Nieuws

Bouwshift: betere vergoeding voor wie grond in waarde ziet dalen

6 januari 2020

Eind 2019 heeft de Vlaamse regering het zogenaamde instrumentendecreet goedgekeurd. Dat voorziet onder meer in een planschadevergoeding én -batenheffing en een systeem van verhandelbare bouwrechten.

Het instrumentendecreet bevat vier belangrijke maatregelen. Eigenaars die de waarde van hun gronden zien verminderen door beslissingen van de overheid krijgen voortaan een correcte schadevergoeding. “Deze vergoeding, die momenteel uitgaat van de verwervingswaarde, zal nu rekening houden met de marktwaarde van de gronden”, luidt het. Wiens bouwgrond of KMO-grond bijvoorbeeld natuur wordt, wordt daarvoor voortaan 100 procent vergoed. En daarbij gaat de Vlaamse overheid uit van de normale verkoopwaarde en niet van wat de grond ooit waard is geweest.

 

Maar de Vlaamse regering zal ook een heffing vragen indien een grond meer waard wordt  door bijvoorbeeld de toelating van extra bouwlagen, een grotere dichtheid of een grotere bouwhoogte of -diepte.

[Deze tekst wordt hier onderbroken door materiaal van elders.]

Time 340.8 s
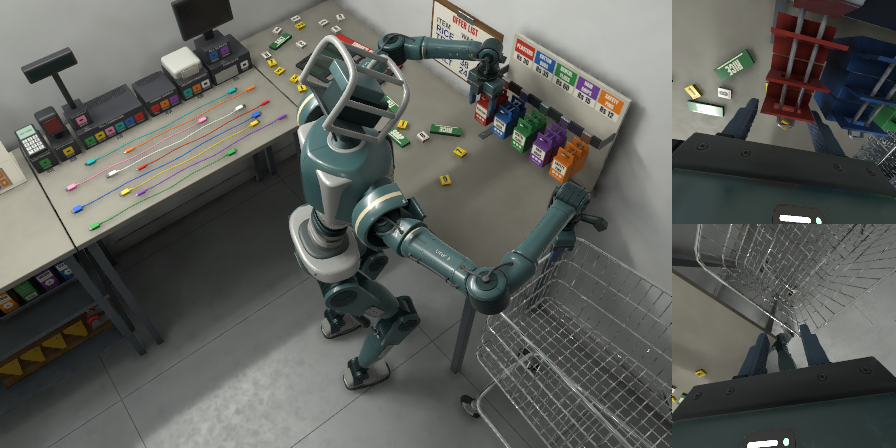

Een derde maatregel slaat op een verhandelbaar bouwrechtensysteem waarmee slecht gelegen bouwgronden in het landelijk gebied geruild kunnen worden voor bouwmogelijkheden in de stads- of dorpskernen.

 

“Tot slot worden ook activiteitenconvenanten en -contracten mogelijk om in landbouwgebieden via maatwerk zonevreemde functies toe te laten voor een beperkte tijd van maximaal 10 jaar om het bestaand patrimonium te herwaarderen en zinvol te benutten en tegelijkertijd de omgevingskwaliteit te verbeteren”, zegt bevoegd minister Zuhal Demir.

 

Hoge factuur

 

Met de nieuwe schaderegeling wil Demir vooral een draagvlak creëren voor het vrijwaren van open ruimte. Toch tekende de krant De Standaard ook kritiek op, onder meer van Hans Leinfelder, hoofddocent Ruimtelijke Planning (KULeuven). Volgens hem is het systeem onbetaalbaar en niet langer uitvoerbaar. Het zijn immers de lokale besturen die de vergoedingen moeten ophoesten. Het risico bestaat dat zij, afgeschrikt door de hoge factuur, geen bouwgrond terug zullen omzetten in open ruimte. En indien dat toch gebeurt, worden vooral vastgoedspeculanten daar beter van.

 

Ook Tom Coppens (UAntwerpen) en Pascal De Decker (KU Leuven) stellen dat de betonstop ‘verder af is dan ooit’. “Het Beleidsplan Ruimte Vlaanderen (BRV) stelt dat we tegen 2040 geen open ruimte meer innemen’, zegt Coppens. “Als je dat wilt, moet je duidelijk maken welke woonuitbreidingsgebieden of linten je precies wilt vrijwaren van verdere bebouwing. Dan moet je daar een haalbaar financieringsplan aan koppelen. Dat is er nog steeds niet. Het is allemaal te vrijblijvend.”